The authority to issue the Preferred Stock shall be vested in the board of directors. The board of directors, without shareholder action, may amend the Corporation's Articles of Incorporation pursuant to Section 78.195 and Section 78.1955 of the Nevada Revised Statutes to:
(i) create one or more series of Preferred Stock, fix the number of shares of each such series, and designate, in whole or part, the preferences, limitations, and relative rights of the series, all before the issuance of any shares of that series;
(ii) alter or revoke the preferences, limitations, and relative rights granted to or imposed upon any wholly unissued series of Preferred Stock; or
(iii) increase or decrease the number of shares constituting any series, the number of shares of which was originally fixed by the board of directors, either before or after the issuance of shares of the series, provided that the number may not be decreased below the number of shares of the series then outstanding, or increased above the total number of authorized shares of Preferred Stock available for designation as part of the series.
The preferences, limitations, and relative rights of the Preferred Stock or any series of the Preferred Stock may include, but is not limited to, Preferred Stock that (a) has special, conditional or limited voting rights, or no right to vote; (b) is redeemable or convertible; (c) entitles the holders to distributions calculated in any manner, including dividends that may be cumulative, non-cumulative, or partially cumulative; (d) and Preferred Stock that has preference over the Common Stock with respect to distributions, including dividends and distributions upon the dissolution of the corporation. The above-described authority of the board of directors to fix and determine may be exercised by corporate resolution from time to time as the board of directors sees fit.”
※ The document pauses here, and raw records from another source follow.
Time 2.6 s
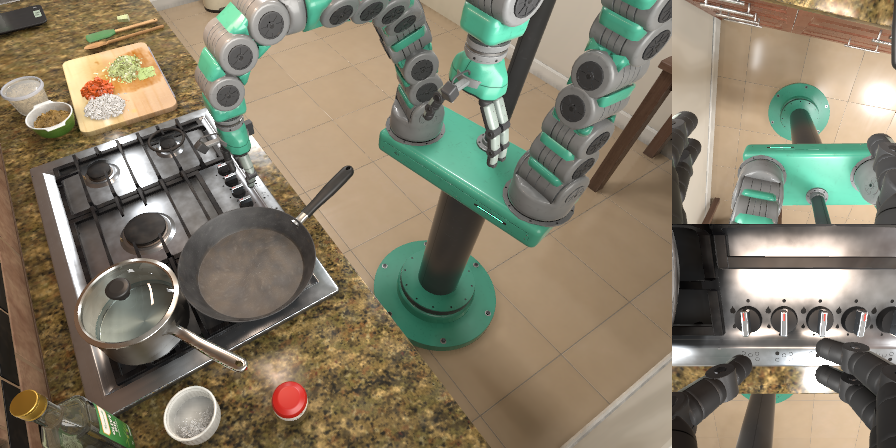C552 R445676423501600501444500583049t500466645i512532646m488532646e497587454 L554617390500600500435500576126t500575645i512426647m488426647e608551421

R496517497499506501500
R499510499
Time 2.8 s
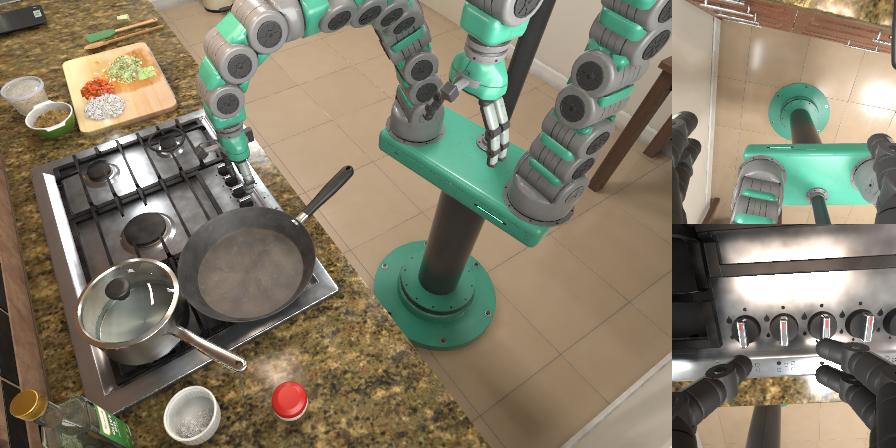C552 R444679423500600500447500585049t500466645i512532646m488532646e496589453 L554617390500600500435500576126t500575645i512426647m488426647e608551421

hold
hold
The Board of Directors recommends that you vote to approve the amendment to the Articles of Incorporation, as amended. The Board of Directors believes that it is in the best interests of shareholders to use the opportunity presented by the Special Meeting to vote on the proposed amendment of the current Articles of Incorporation. It is anticipated that the overall effect of these changes will be to make the administration of the Company’s business efficient and provide more flexibility for management in conducting the Company’s operations, within the limits of applicable law. Adoption of the Amended and Restated Articles of Incorporation will not alter in any way the Board of Directors’ existing fiduciary obligations.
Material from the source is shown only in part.